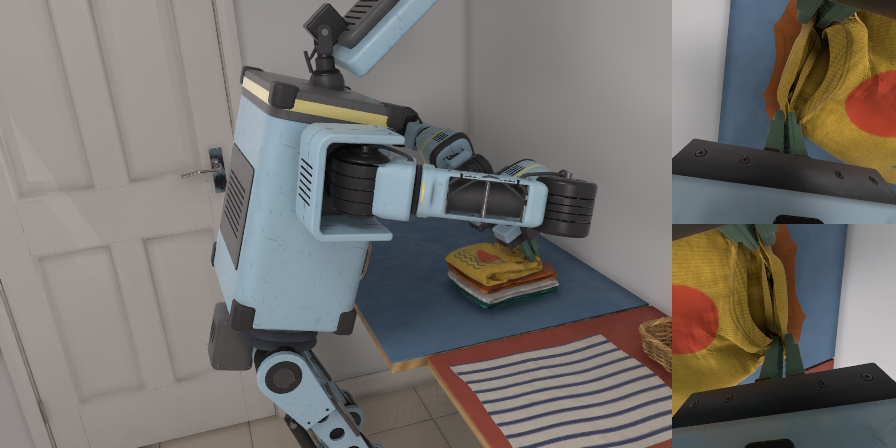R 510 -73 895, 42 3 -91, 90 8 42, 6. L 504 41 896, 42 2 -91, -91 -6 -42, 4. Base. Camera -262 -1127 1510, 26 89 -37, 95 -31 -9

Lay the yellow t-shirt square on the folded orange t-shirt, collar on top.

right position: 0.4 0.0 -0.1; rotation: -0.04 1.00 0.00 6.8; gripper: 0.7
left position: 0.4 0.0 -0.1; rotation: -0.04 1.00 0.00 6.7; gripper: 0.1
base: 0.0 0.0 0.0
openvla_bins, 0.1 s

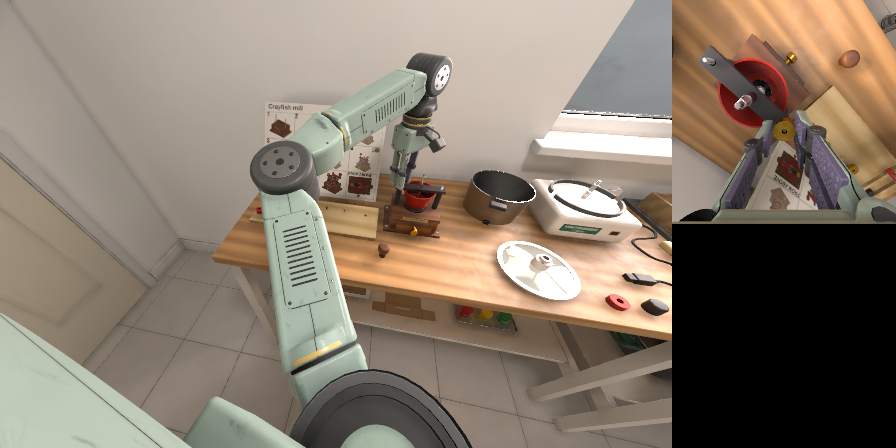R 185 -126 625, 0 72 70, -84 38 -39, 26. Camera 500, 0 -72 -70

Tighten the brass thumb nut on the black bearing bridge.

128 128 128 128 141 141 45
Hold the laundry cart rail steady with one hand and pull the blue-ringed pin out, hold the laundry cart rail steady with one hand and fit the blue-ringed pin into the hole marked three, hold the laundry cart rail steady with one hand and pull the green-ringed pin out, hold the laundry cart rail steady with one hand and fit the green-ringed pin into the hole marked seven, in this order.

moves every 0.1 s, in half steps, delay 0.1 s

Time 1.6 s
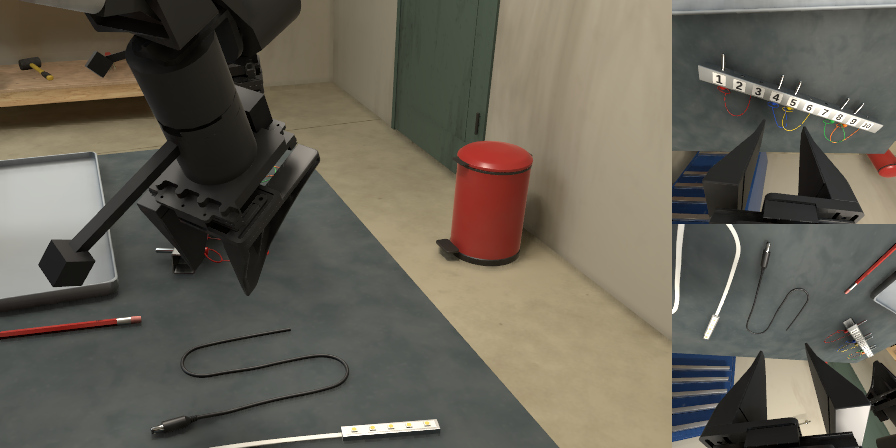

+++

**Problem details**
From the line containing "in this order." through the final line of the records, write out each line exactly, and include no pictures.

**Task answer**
Hold the laundry cart rail steady with one hand and pull the blue-ringed pin out, hold the laundry cart rail steady with one hand and fit the blue-ringed pin into the hole marked three, hold the laundry cart rail steady with one hand and pull the green-ringed pin out, hold the laundry cart rail steady with one hand and fit the green-ringed pin into the hole marked seven, in this order.

moves every 0.1 s, in half steps, delay 0.1 s

Time 1.6 s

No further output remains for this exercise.